Loi "anti-casseurs" : le Conseil constitutionnel censure l'article permettant des interdictions administratives de manifester

Des manifestants portant des gilets jaunes s\'attaquent à la vitrine d\'une enseigne d\'habillement sur les Champs-Elysées, à Paris, le 16 mars 2019.
Des manifestants portant des gilets jaunes s'attaquent à la vitrine d'une enseigne d'habillement sur les Champs-Elysées, à Paris, le 16 mars 2019. (GEOFFROY VAN DER HASSELT / AFP)

C'est Emmanuel Macron qui avait lui-même saisi la plus haute juridiction française, au sujet de cet article mais aussi de deux autres, qui ont été validés.

C'était la mesure la plus contestée de la loi "anti-casseurs", élaborée en réponse aux violences accompagnant certains rassemblements des "gilets jaunes". L'article donnant la possibilité au préfet de prononcer des interdictions administratives de manifester a été censuré par le Conseil constitutionnel, a annoncé l'instance jeudi 4 avril.

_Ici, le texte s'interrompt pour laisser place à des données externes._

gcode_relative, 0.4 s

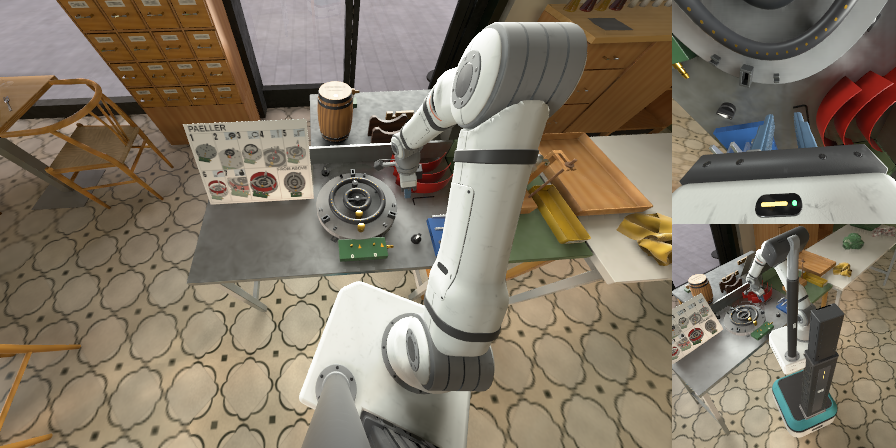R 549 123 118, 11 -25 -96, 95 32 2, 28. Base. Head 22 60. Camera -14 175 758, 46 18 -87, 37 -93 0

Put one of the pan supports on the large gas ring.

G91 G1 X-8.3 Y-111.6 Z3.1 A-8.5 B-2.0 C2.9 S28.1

"Les dispositions contestées laissent à l'autorité administrative une latitude excessive dans l'appréciation des motifs susceptibles de justifier l'interdiction", écrivent les "sages" pour justifier leur décision.

La loi visait les auteurs d'atteintes physiques ou de dégradations

Dans le détail, l'article 3 de cette loi, adoptée le 12 mars par le Parlement, permettait aux préfets de prononcer des interdictions administratives de manifester sanctionnées de six mois d'emprisonnement et 7 500 euros d'amende.

Ces interdictions pouvaient frapper les personnes ayant commis des "atteintes graves à l'intégrité physique des personnes ainsi que des dommages importants aux biens" ou encore "un acte violent" lors de manifestations précédentes.

Le Conseil constitutionnel avait été saisi par des parlementaires de l'opposition, mais aussi par Emmanuel Macron, qui avait soumis trois articles de cette loi à la plus haute juridiction française.

Les deux autres, qui autorisent notamment les fouilles de sacs et de véhicules dans les manifestations et à ses abords (article 2), et créent un délit de dissimulation volontaire du visage puni d'un an d'emprisonnement et 15 000 euros d'amende (article 6), ont en revanche été validés.